Первый Эдинбургский международный фестиваль был проведен под бурные восторги в 1947 году и оказался тем крайне необходимым лекарством, которое оживило серую и пресную художественную жизнь послевоенной Великобритании. Критика звучала только в отношении одного обстоятельства — мол, недостаточно представлено шотландских работ. Как в числе прочих сказал романист Э. М. Форстер, примечательно отсутствие драматургов Дж. М. Барри и Джеймса Бриди. Поэтому была достигнута договоренность, что к фестивалю 1948 года театральный режиссер Тайрон Гатри выпустит спектакль «Три сословия» по пьесе сэра Дэвида Линдсея, а ее не ставили в Шотландии с шестнадцатого века. По мнению Гатри, она в три раза длиннее «Гамлета»; несомненно, ее постановка — колоссальная задача, как с точки зрения театрального режиссера, так и с точки зрения материально-технического обеспечения. Трудности, с которыми столкнулся Гатри, он обсуждал с Джеймсом Бриди, который сказал, что знает одного человека, который мог бы помочь подыскать место для постановки.

Несколько недель спустя, за выпивкой, Бриди познакомил меня с Робертом Кемпом. Я помню, как тот вошел, появившись из эдинбургского моросящего дождя, в плотном твидовом пальто, твидовой кепке, которая вышла из моды еще тогда, когда мой отец был мальчишкой, с толстой тростью из ясеневого дерева в руке, куда больше похожий на торговца скотом, чем на писателя. Мы обсудили «Три сословия», сошлись во мнениях и с того мгновения стали лучшими друзьями.

На следующий день под проливным дождем мы отправились подыскивать подходящее место для постановки пьесы. Бриди, Кемп и Уильям Грэм из оргкомитета фестиваля вместе со мной погрузились в предоставленный нам на время муниципалитетом благородного вида старинный «даймлер», за рулем которого сидел благообразный пожилой шофер. Мы побывали в огромных залах и маленьких зальчиках. Залах старинных и современных, залах мирских и церковных, залах на верхних этажах и в подвалах, в танцевальных и лекционных залах, на катках и в пивных.

Дождь продолжал лить. Мы насквозь промокли, и Бриди, как наш доктор-терапевт, посоветовал, исключительно в качестве лекарственного средства, дабы не подхватить простуду, принять порцию «горячительного». Мы заглянули еще в несколько залов и еще несколько раз приняли по стаканчику. Поиски пошли веселее. Бриди и пожилой шофер затянули песню, а наш старинный «даймлер» несся от плавательного бассейна, воду из которого, как нас уверяли, можно без проблем слить и который находился на восточной окраине города, к центру отдыха с парной баней и прачечной, расположенному в западной части города. Наползала тьма; уличные фонари отражались в лужах. Наши певцы почти исчерпали свой репертуар; у лимузина кончался бензин; Уильям Грэм заснул на потертом сиденье. Я начал остро осознавать, что втянул всех в погоню за химерой. Потом, тоном человека, для которого признать нечто для себя неприятное все равно что нож острый, сказал Кемпу: «Есть еще зал Ассамблеи».

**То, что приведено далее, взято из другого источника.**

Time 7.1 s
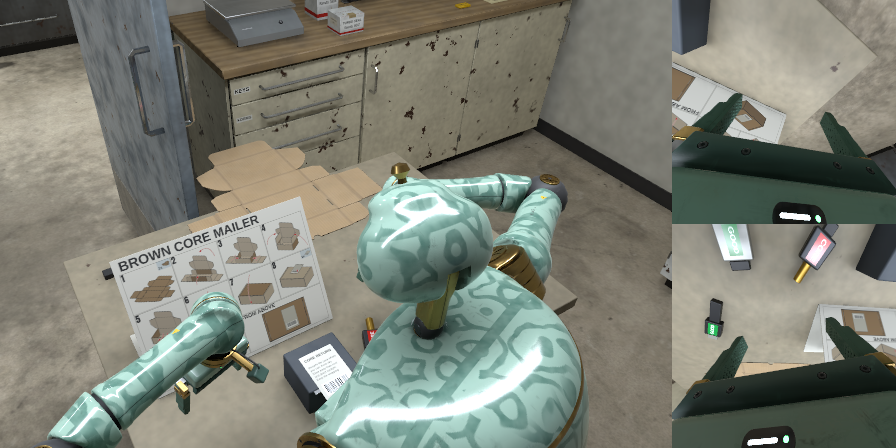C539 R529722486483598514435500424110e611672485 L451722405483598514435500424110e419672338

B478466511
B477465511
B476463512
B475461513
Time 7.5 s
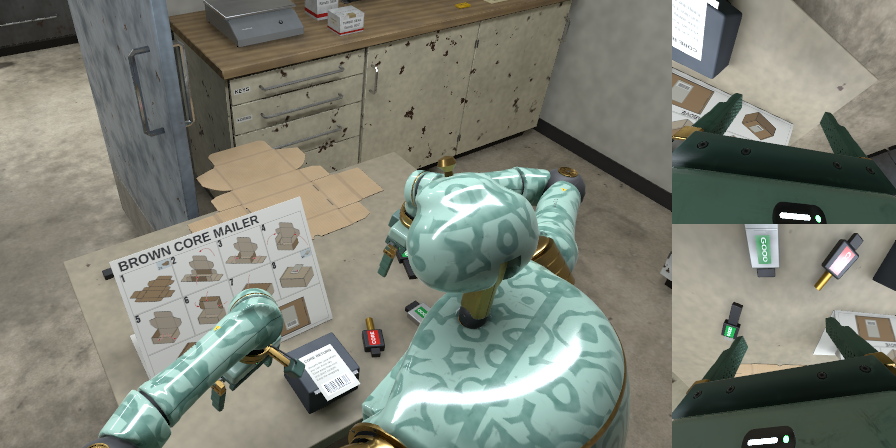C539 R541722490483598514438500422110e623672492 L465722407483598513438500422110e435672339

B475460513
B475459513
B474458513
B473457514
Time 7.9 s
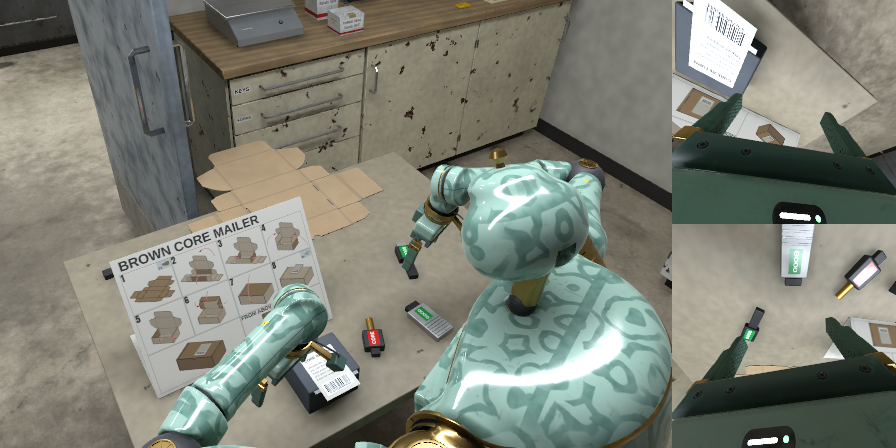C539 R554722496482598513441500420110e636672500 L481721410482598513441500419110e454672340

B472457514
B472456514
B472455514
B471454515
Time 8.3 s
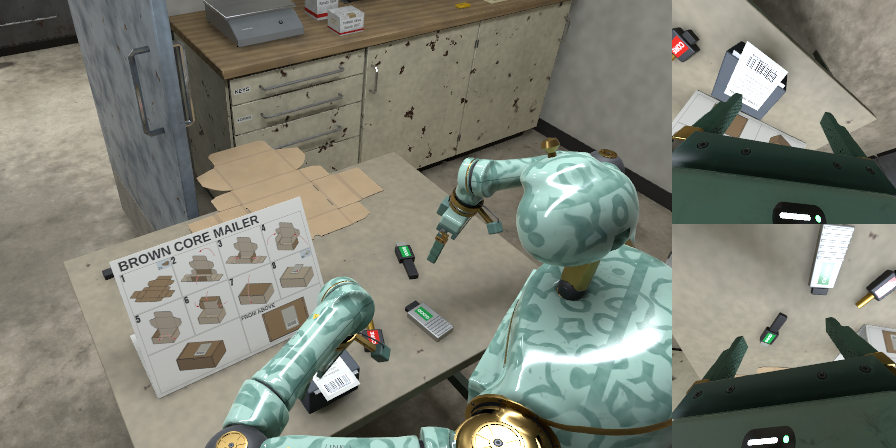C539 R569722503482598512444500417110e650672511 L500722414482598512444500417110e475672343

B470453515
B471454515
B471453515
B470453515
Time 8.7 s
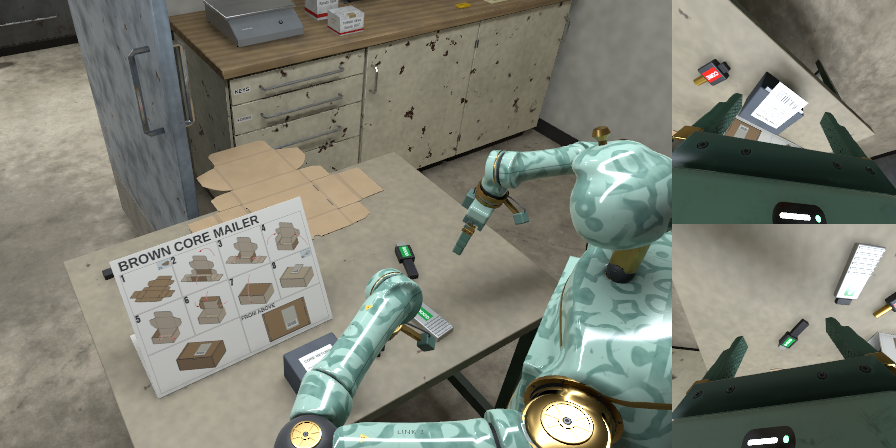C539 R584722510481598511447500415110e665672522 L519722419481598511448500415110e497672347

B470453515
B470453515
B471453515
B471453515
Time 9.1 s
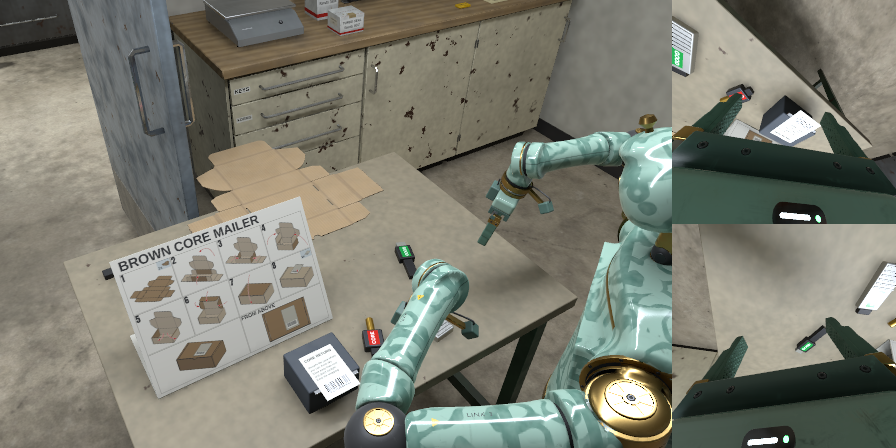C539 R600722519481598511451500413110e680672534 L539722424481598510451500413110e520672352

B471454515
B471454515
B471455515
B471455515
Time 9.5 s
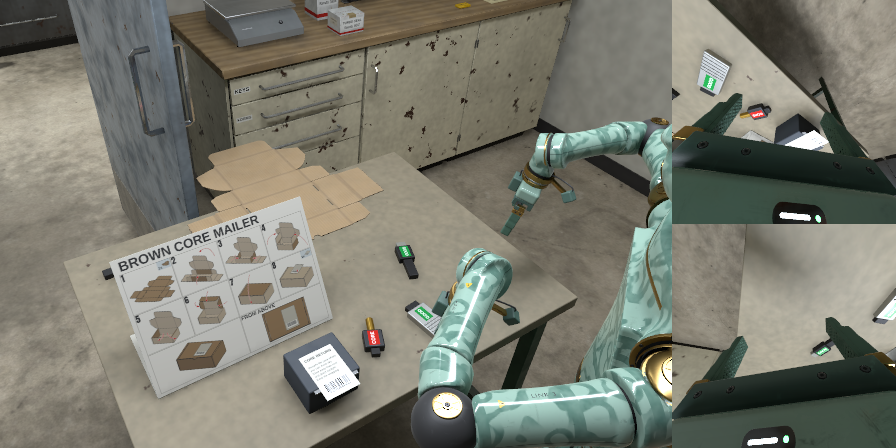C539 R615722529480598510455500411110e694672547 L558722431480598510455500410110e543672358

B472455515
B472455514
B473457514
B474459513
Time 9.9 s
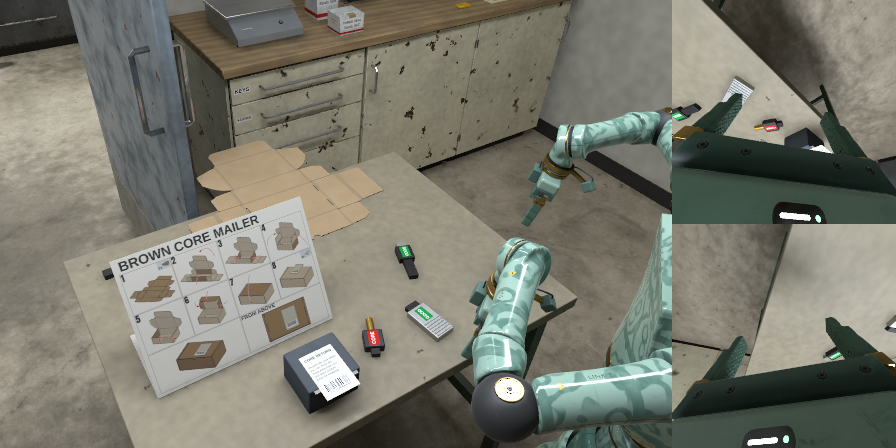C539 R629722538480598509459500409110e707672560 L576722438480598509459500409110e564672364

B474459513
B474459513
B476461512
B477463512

В тот миг я в душе понял, что мы попали в самую точку. Зал этот просторный и квадратный, в готическом стиле, относится примерно к 1850 году. В нем есть глубокие галереи и покатый пол, с уклоном к центру, где, окруженный оградой, стоит трон председателя церковного суда. На креслах — серовато-зеленая обивка; везде бесконечные каменные коридоры. На середине крутого черного подъема — здание возведено на одном из обрывистых уступов Замковой скалы — стоит грозная статуя Джона Нокса. Там еще висят бесчисленные портреты покойных столпов шотландской церкви, в числе прочих, как я впоследствии выяснил, имеется очень неплохая картина работы Харви, на которой изображен мой прадед, проповедующий под открытым небом в Хайленде.

Из прочих никто не считал этот зал особенно подходящим; но на них произвели впечатление моя страстная уверенность и энтузиазм, и мы договорились, что нужно будет спросить церковные власти, возможно ли использовать зал для постановки пьесы. Шотландская церковь, славящаяся своей суровостью, могла недоверчиво отнестись к тому, что в зале Ассамблеи перед сидящими зрителями будут скакать и кувыркаться шуты и самодовольно расхаживать накрашенные женщины. Напротив, никаких затруднений просьба не встретила; никто не предлагал подвергнуть цензуре скабрезные места в тексте, не провозглашал запрета на табак, алкоголь или гримерные. Было лишь одноединственное условие: нельзя забивать гвозди в трон председателя церковного суда.